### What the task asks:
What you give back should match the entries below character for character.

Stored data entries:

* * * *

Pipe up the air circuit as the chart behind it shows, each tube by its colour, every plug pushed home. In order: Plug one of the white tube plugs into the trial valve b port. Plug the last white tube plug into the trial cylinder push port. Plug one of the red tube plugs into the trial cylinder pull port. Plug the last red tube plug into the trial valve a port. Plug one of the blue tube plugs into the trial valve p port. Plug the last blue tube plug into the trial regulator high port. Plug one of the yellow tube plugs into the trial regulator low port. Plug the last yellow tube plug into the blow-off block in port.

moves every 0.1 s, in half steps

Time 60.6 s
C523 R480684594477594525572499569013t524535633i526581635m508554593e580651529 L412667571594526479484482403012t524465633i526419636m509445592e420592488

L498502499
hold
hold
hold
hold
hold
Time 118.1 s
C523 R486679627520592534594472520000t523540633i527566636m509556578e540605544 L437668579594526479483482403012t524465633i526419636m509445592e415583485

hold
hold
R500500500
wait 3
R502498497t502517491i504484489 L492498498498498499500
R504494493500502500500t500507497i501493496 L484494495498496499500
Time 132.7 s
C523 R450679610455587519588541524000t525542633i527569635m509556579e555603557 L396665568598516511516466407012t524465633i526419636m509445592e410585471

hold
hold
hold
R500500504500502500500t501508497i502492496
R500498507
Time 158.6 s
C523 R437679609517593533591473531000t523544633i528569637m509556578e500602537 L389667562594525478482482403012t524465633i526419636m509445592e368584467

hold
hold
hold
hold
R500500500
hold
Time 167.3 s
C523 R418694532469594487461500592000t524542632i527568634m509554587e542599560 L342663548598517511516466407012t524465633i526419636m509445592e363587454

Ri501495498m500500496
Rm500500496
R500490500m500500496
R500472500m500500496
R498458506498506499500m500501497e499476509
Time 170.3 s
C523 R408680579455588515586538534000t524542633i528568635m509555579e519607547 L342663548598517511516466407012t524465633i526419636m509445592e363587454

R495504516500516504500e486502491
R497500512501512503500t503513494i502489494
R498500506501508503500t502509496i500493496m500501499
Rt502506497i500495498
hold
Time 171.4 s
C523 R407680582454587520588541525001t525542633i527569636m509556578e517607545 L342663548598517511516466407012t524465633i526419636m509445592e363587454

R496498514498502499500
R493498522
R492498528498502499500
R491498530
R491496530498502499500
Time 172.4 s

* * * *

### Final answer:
Pipe up the air circuit as the chart behind it shows, each tube by its colour, every plug pushed home. In order: Plug one of the white tube plugs into the trial valve b port. Plug the last white tube plug into the trial cylinder push port. Plug one of the red tube plugs into the trial cylinder pull port. Plug the last red tube plug into the trial valve a port. Plug one of the blue tube plugs into the trial valve p port. Plug the last blue tube plug into the trial regulator high port. Plug one of the yellow tube plugs into the trial regulator low port. Plug the last yellow tube plug into the blow-off block in port.

moves every 0.1 s, in half steps

Time 60.6 s
C523 R480684594477594525572499569013t524535633i526581635m508554593e580651529 L412667571594526479484482403012t524465633i526419636m509445592e420592488

L498502499
hold
hold
hold
hold
hold
Time 118.1 s
C523 R486679627520592534594472520000t523540633i527566636m509556578e540605544 L437668579594526479483482403012t524465633i526419636m509445592e415583485

hold
hold
R500500500
wait 3
R502498497t502517491i504484489 L492498498498498499500
R504494493500502500500t500507497i501493496 L484494495498496499500
Time 132.7 s
C523 R450679610455587519588541524000t525542633i527569635m509556579e555603557 L396665568598516511516466407012t524465633i526419636m509445592e410585471

hold
hold
hold
R500500504500502500500t501508497i502492496
R500498507
Time 158.6 s
C523 R437679609517593533591473531000t523544633i528569637m509556578e500602537 L389667562594525478482482403012t524465633i526419636m509445592e368584467

hold
hold
hold
hold
R500500500
hold
Time 167.3 s
C523 R418694532469594487461500592000t524542632i527568634m509554587e542599560 L342663548598517511516466407012t524465633i526419636m509445592e363587454

Ri501495498m500500496
Rm500500496
R500490500m500500496
R500472500m500500496
R498458506498506499500m500501497e499476509
Time 170.3 s
C523 R408680579455588515586538534000t524542633i528568635m509555579e519607547 L342663548598517511516466407012t524465633i526419636m509445592e363587454

R495504516500516504500e486502491
R497500512501512503500t503513494i502489494
R498500506501508503500t502509496i500493496m500501499
Rt502506497i500495498
hold
Time 171.4 s
C523 R407680582454587520588541525001t525542633i527569636m509556578e517607545 L342663548598517511516466407012t524465633i526419636m509445592e363587454

R496498514498502499500
R493498522
R492498528498502499500
R491498530
R491496530498502499500
Time 172.4 s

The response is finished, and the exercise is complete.